« Oh ! Regardez le ciel! Cent nuages mouvants
Amoncelés là-haut sous le souffle des vents…. »
(Victor Hugo ).
Lorsque l’orage menace, à la tombée du soir, et qu’au loin, sur la mer, les nuages d’un gris sombre s’accumulent, les derniers rayons du soleil se font plus brûlants, et agressifs, ils nous infligent une morsure dont il faut se méfier.
Sur la plage, les baigneurs attardés s’ébrouent, entre deux baignades, puis retournent s’allonger sur le sable encore chaud. Il y a ceux qui ne songent qu’à se sécher avant de retourner à l’eau.
Mais il y a ceux qui doivent absolument repartir « bronzés »: on les reconnaît à leur couleur « pain d’épices ». Il s’exposent, consciencieusement, car ils sont venus ici avec un but : repartir avec cette couleur brune qui fait que, curieusement, lorsqu’ils reviendront à Paris, leurs amis, avec une pointe d’envie, leur infligeront ce compliment qui les dédommage de tout ce mal qu’ils se sont donné pendant leur vacances: « quelle belle mine !!! où as-tu passé tes vacances ??? »….
Soudain, alors que les nuages noirs se sont rapprochés, un éclair déchire le ciel, suivi en quelques secondes, d’un grondement menaçant.
Soudain, la mer a changé de couleur. Car il y a toujours eu, entre le ciel et la mer, une complicité qui confine au mimétisme. D’un bleu profond, aux accents d’indigo, la mer a viré au vert de gris, pendant que le souffle du vent qui pousse les nuages vers la terre, soulève les premières vagues qui déferlent vers la plage désertée…
Une lumière crépusculaire s’est abattue sur la côte. Le ciel s’est brusquement assombri, alors qu’un quart d’heure plus tôt le soleil parvenait encore à percer les nuages de ses rayons.
Nous n’aurons pas le temps de contempler les « moutons » qui se multiplient sur la crête des vagues que fouette furieusement le vent violent qui s’est levé et qui pousse l’orage vers nous.
La pluie s’abat bruyamment sur la côte, en grosses gouttes, qui en peu de temps, vont réveiller les parfums endormis par la chaleur: un cocktail d’odeurs bienfaisantes envahit l’atmosphère et remplis nos poumons d’aise. Les romarins, les jasmins, les ibiscus, les lauriers, les roses et toutes ces plantes, aux arômes puissants et singuliers qui font que l’on sait qu’ici, on est au bord de la Méditerranée, toutes ces plantes s’en donnent à coeur joie. Elles embaument l’air et leurs parfums se mélangent à l’odeur de terre mouillée qui accompagne la pluie dans une symphonie qui s’empare de nos narines et qui semble obéir à la baguette d’un génial parfumeur….

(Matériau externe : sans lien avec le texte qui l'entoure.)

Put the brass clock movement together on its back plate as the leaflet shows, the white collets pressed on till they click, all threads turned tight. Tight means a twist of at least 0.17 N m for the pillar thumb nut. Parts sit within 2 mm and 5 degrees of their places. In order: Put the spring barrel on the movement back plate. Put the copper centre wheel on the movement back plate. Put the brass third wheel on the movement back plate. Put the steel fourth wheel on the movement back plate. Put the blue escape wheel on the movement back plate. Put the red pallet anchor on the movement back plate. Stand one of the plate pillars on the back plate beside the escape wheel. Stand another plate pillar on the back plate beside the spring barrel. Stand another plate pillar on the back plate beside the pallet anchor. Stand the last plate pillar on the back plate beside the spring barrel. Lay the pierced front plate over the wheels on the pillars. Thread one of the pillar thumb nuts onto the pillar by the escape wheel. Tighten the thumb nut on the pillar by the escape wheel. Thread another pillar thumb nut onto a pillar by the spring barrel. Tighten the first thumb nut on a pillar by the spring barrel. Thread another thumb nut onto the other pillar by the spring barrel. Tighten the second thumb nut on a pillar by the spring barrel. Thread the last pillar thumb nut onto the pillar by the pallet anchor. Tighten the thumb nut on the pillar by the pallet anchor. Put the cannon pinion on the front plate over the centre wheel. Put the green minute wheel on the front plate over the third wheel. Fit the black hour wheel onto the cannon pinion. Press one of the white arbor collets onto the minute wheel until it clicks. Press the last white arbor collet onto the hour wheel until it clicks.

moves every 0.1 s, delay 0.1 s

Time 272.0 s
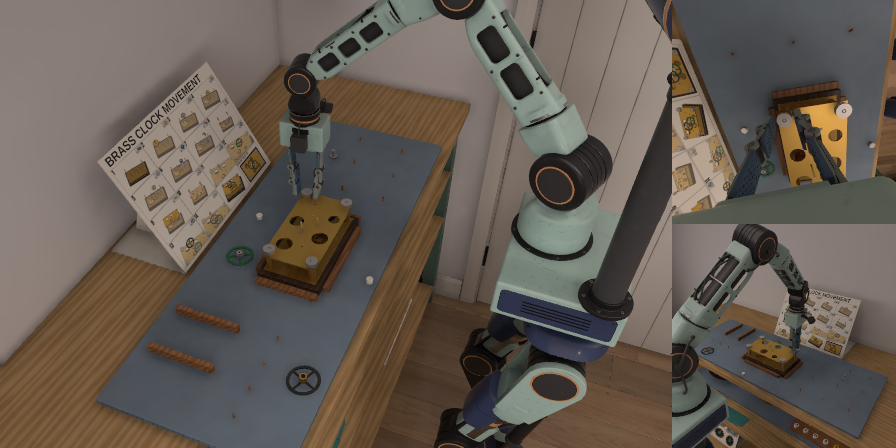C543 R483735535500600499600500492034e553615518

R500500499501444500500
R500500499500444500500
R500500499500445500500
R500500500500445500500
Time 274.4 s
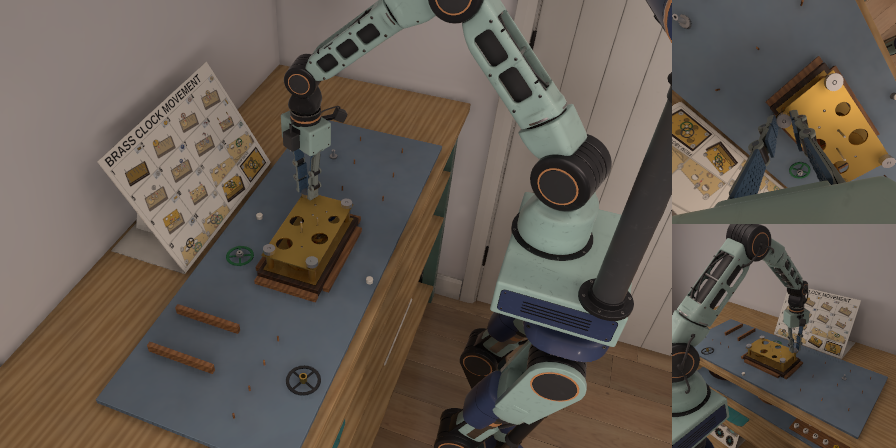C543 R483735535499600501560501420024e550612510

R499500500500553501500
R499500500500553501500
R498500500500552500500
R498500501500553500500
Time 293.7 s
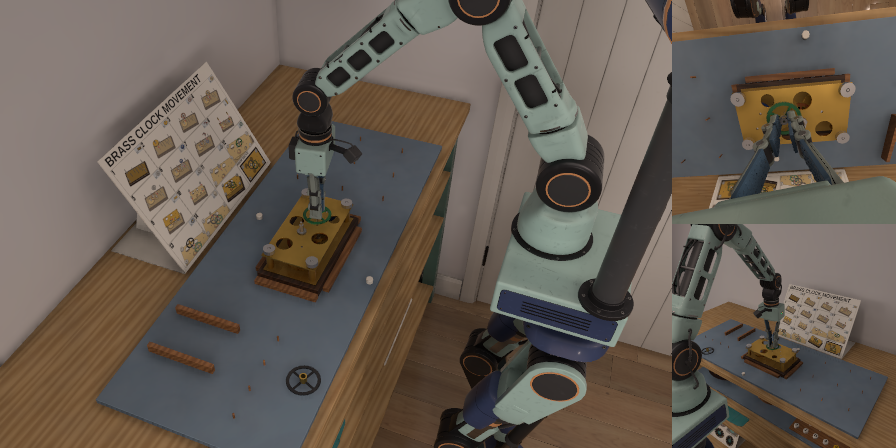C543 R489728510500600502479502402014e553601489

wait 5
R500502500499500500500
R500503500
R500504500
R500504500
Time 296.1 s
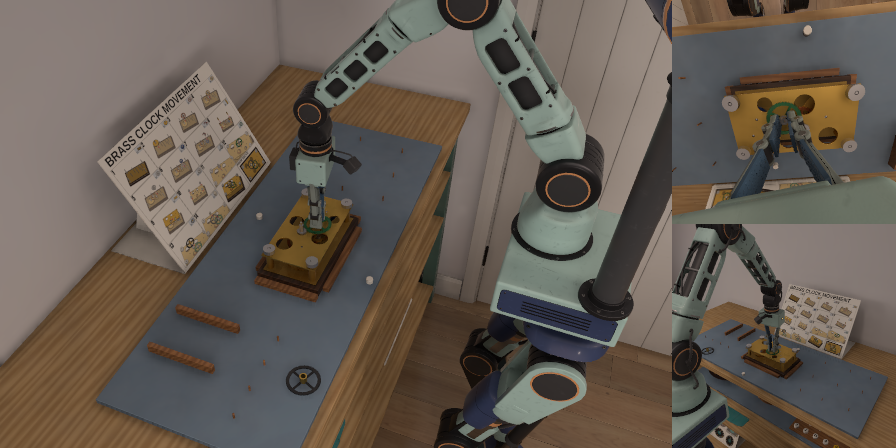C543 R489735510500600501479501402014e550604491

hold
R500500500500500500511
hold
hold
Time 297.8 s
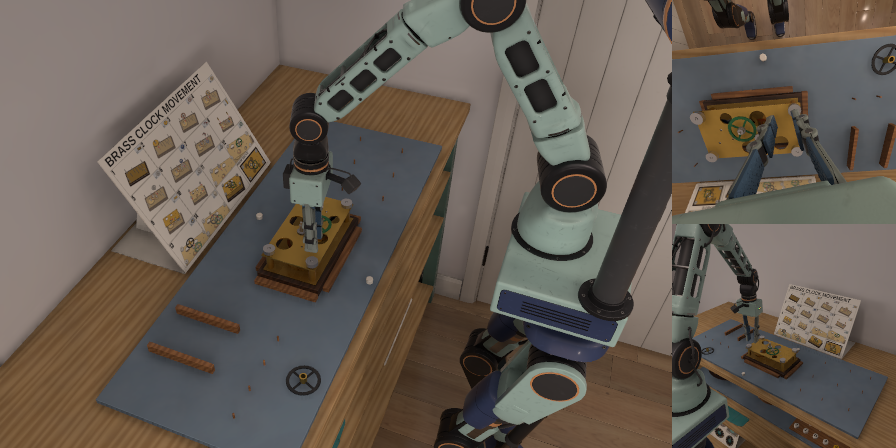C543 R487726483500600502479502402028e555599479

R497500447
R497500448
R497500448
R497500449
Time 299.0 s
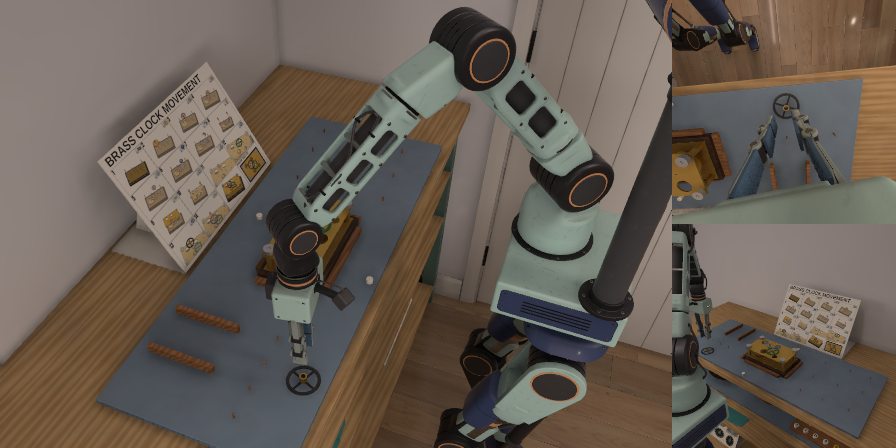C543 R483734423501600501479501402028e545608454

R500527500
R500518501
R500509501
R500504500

Un baigneur, courageux s’est mis à courir sur le sable déjà mouillé et s’est jeté à l’eau, dans un plongeon spectaculaire, en poussant un cri jubilatoire: la mer, malgré l’orage, est encore chaude en cette fin de Septembre. Irrésistiblement je pense au « Gribouille » de nos livres de lectures enfantines, qui se jetait à l’eau pour échapper à la pluie…
Mais cela devient sérieux . Il faut battre en retraite et s’abriter. Une table de bistrot nous tend les bras, sous un toit rassurant : de là, en savourant une bière bien fraîche, nous allons pouvoir contempler le spectacle de cette nature qui, ce soir, a choisi ce bord de mer pour « faire son numéro ». Le tonnerre, les éclairs, la pluie qui tombe à verse, tout cela n’est pas si fréquent ici.
Cela mérite un moment de contemplation, face à cette nature menaçante.
Une nature qui, après tant de mois de calme ensoleillé, se déchaîne ce soir, et se défoule, dans une grisaille qui ne durera pas…..
Car ici, « le maître du Temps qu’il fera », c’est « le Vent ».
Dans un instant, il se lèvera et remettra les choses en bon ordre. Les gros nuages noirs l’ont compris, qui s’enfuient déjà, abandonnant derrière eux des traînées de gouttes de plus en plus éparses.
Sur la plage déserte, les mouettes et les goélands ont reconquis leur territoire sur les baigneurs. Leurs cris couvriraient presque le bruit des vagues. Ce bruit familier qui donne envie de fermer les yeux et de se laisser bercer…
Au loin, le tonnerre gronde. Mais l’orage est passé…. C’est un nouvel Automne qui s’annonce.